I do have one thing to say. We have some birds who have nested on the roof of the library I work at. Others say there cooing sooths them. I do not agree. It grates on me like nobody's business. I'm sure it sounds nice to some, as I'm sure there others who like the grating and non-stop mating calls of cicadas.
I don't feel too bad though. My underpants are still intact.
QuoteThey'll steal your underpants!
Nah, no fear: they'll have to strip me naked first. I never, never, never, ever, never, ever bring my undies to work except on me. No one would survive the devastation that my undies would bring on, not even Uwe Boll could manage that. :buggedout:
QuoteI don't feel too bad though. My underpants are still intact.
:teddyr:
:buggedout: :buggedout: Mine aren't: at least the last time I had them peeled off after three months constant wear they weren't. :teddyr:
Hey Trevor, it doesn't sound like your underpants are any worse than that hyraceum stuff. Which begs a question, how hard is that stuff to get off your shoes?

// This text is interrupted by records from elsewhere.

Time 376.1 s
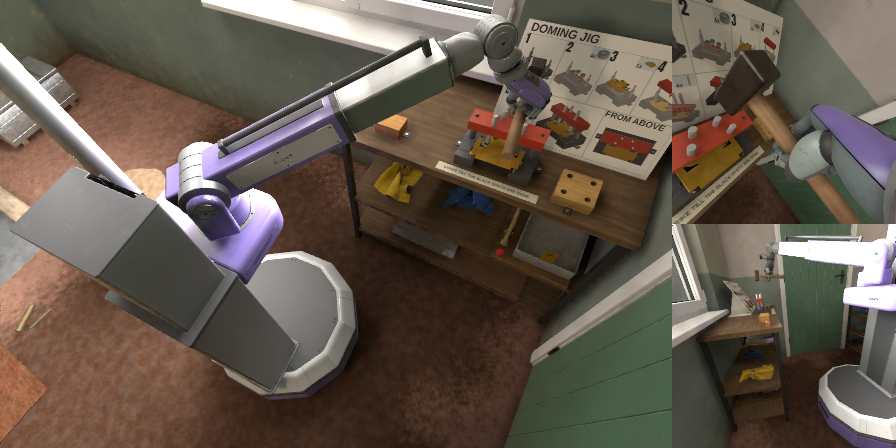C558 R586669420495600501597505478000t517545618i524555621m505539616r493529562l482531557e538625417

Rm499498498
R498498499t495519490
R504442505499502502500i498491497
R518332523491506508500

Luckily for me, our hyrax friends do their #1 and #2 away from where the respectable zoo known as the Film Archives' staff do their #3's and #4's so I haven't trod in any of that stuff yet. Thankfully. :tongueout:
I haven't seen it but man, does it stink, especially when it rains here. :buggedout:
Quote from: Trevor on May 08, 2008, 10:24:21 AM
I caught these two yesterday.....ahem, shall we say, as Captain Jean-Luc Picard would probably not say, 'engaging'. :teddyr:
I went outside and shouted, like a distraught parent: "Oi! What the bloody hell do you think you're doing!". The one on top got such a fright, he fell off into the drain and the other one looked at me with such a guilty face I just had to laugh. :teddyr:
Poor little guy probably won't be able to "engage" for a week after the fright you gave him! His sweety will wanna do warp 7, and he'll be at half impulse. Shame on you!